Re: [PATCH] sched/topology: improve topology_span_sane speed

From: Vishal Chourasia
Date: Wed Oct 23 2024 - 09:20:10 EST


On Mon, Oct 21, 2024 at 11:20:58AM -0500, Steve Wahl wrote:
> On Fri, Oct 18, 2024 at 05:05:43PM +0530, Vishal Chourasia wrote:
> > On Thu, Oct 10, 2024 at 10:51:11AM -0500, Steve Wahl wrote:
> > @@ -2417,9 +2446,6 @@ build_sched_domains(const struct cpumask *cpu_map, struct sched_domain_attr *att
> > > sd = NULL;
> > > for_each_sd_topology(tl) {
> > >
> > > - if (WARN_ON(!topology_span_sane(tl, cpu_map, i)))
> > > - goto error;
> > > -
> > > sd = build_sched_domain(tl, cpu_map, attr, sd, i);
> > >
> > > has_asym |= sd->flags & SD_ASYM_CPUCAPACITY;
> > > @@ -2433,6 +2459,9 @@ build_sched_domains(const struct cpumask *cpu_map, struct sched_domain_attr *att
> > > }
> > > }
> > >
> > > + if (WARN_ON(!topology_span_sane(cpu_map)))
> > > + goto error;
> > Hi Steve,
>
> Vishal, thank you for taking the time to review.
>
> > Is there any reason why above check is done after initializing
> > sched domain struct for all the CPUs in the cpu_map?
>
> The original check was done in the same for_each_sd_topology(tl) loop
> that calls build_sched_domain().

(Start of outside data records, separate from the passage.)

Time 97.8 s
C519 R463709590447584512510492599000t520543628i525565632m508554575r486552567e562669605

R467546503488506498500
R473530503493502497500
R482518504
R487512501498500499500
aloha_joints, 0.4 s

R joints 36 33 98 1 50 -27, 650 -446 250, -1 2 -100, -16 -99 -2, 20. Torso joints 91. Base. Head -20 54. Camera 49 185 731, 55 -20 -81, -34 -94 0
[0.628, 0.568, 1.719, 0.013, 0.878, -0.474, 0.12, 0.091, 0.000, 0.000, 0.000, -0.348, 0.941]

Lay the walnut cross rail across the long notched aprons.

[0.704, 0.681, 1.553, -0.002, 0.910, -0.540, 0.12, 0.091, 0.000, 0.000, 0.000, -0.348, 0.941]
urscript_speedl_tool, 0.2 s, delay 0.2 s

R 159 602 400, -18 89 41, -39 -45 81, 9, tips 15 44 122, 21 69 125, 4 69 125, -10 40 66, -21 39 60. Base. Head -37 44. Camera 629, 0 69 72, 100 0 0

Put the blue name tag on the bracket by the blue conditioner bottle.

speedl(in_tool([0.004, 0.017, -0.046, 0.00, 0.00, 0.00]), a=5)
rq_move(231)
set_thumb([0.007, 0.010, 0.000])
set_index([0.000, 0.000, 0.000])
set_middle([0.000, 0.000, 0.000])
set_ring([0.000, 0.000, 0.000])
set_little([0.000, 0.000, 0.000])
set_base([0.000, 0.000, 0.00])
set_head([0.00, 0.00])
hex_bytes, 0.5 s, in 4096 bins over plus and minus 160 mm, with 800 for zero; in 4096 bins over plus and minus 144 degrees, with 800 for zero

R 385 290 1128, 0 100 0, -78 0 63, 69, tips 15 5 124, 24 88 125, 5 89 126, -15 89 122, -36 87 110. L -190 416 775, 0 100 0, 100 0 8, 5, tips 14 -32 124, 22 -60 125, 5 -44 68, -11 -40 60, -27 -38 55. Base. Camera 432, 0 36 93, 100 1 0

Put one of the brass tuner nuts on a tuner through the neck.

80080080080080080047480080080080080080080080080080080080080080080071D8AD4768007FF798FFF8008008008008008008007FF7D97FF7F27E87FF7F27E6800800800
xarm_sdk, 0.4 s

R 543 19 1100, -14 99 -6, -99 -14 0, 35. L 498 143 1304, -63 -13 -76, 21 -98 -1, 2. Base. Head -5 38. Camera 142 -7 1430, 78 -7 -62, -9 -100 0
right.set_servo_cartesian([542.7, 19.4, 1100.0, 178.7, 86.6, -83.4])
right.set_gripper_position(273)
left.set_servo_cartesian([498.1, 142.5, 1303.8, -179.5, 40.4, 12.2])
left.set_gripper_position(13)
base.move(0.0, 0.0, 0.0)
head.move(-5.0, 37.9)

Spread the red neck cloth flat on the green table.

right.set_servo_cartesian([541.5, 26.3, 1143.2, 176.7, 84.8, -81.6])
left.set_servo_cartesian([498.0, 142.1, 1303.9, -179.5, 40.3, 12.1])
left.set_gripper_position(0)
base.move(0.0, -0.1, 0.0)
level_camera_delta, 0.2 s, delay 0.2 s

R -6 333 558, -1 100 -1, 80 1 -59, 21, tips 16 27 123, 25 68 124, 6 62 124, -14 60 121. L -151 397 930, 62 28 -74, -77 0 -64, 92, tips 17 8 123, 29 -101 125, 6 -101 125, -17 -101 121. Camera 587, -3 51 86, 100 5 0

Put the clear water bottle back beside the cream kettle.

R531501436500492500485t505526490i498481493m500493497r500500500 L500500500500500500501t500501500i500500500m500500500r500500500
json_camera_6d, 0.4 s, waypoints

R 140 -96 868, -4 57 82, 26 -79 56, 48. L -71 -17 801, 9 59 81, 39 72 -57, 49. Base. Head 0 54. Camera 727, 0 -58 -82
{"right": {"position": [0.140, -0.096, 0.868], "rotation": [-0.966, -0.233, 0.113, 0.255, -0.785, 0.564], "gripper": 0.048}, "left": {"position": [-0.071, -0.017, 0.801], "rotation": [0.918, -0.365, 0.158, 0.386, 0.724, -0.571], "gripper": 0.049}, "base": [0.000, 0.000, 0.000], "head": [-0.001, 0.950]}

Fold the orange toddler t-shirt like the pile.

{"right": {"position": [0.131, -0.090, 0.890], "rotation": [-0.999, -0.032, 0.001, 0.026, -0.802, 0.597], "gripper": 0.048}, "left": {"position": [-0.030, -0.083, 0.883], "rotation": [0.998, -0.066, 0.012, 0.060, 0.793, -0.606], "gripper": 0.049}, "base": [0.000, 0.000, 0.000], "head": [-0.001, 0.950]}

I had trouble 100% convincing myself
> that calls to build_sched_domain() on the previous levels couldn't
> affect calls to tl->mask() in later levels, so I placed the new check
> after all calls to build_sched_domain were complete.
>
Yeah, I don't see build_sched_domain() modifying the cpumask
returned from tl->mask(cpu)

> > It looks to me, that this check can be performed before the call to
> > __visit_domain_allocation_hell() in the build_sched_domains()
> > resulting in early return if topology_span_sane() detects incorrect
> > topology.
>
> This might be OK to do. I would greatly appreciate somebody well
> versed in this code area telling me for certain that it would work.
>
Same.

> > Also, the error path in the current code only cleans up d->rd struct, keeping
> > all the work done by build_sched_domain() inside the loop and __alloc_sdt()
> > called from __visit_domain_allocation_hell()
> >
> > is it because we need all that work to remain intact?
>
> I'm not seeing this. The return from __visit_domain_allocation_hell()
> is stored in alloc_state immediately checked to be == sa_rootdomain;
> if not, the error path is taken, deallocating everything and
> returning.
>
> The rest of the function does not touch alloc_state, so any error from
> that point on makes the call to __free_domain_allocs with what ==
> sa_rootdomain, which seems to undo everything.
>
> Are you possibly missing the fallthroughs in __free_domain_allocs()
> even though they're clearly emphasized?
>
Yes, you are right. Thank you for pointing that out.

> > static void __free_domain_allocs(struct s_data *d, enum s_alloc what,
> > const struct cpumask *cpu_map)
> > {
> > switch (what) {
> > case sa_rootdomain:
> > if (!atomic_read(&d->rd->refcount))
> > free_rootdomain(&d->rd->rcu);
> > fallthrough;
> > case sa_sd:
> > free_percpu(d->sd);
> > fallthrough;
> > case sa_sd_storage:
> > __sdt_free(cpu_map);
> > fallthrough;
> > case sa_none:
> > break;
> > }
> > }
> >
>
> Thanks,
>
> --> Steve Wahl
>
> --
> Steve Wahl, Hewlett Packard Enterprise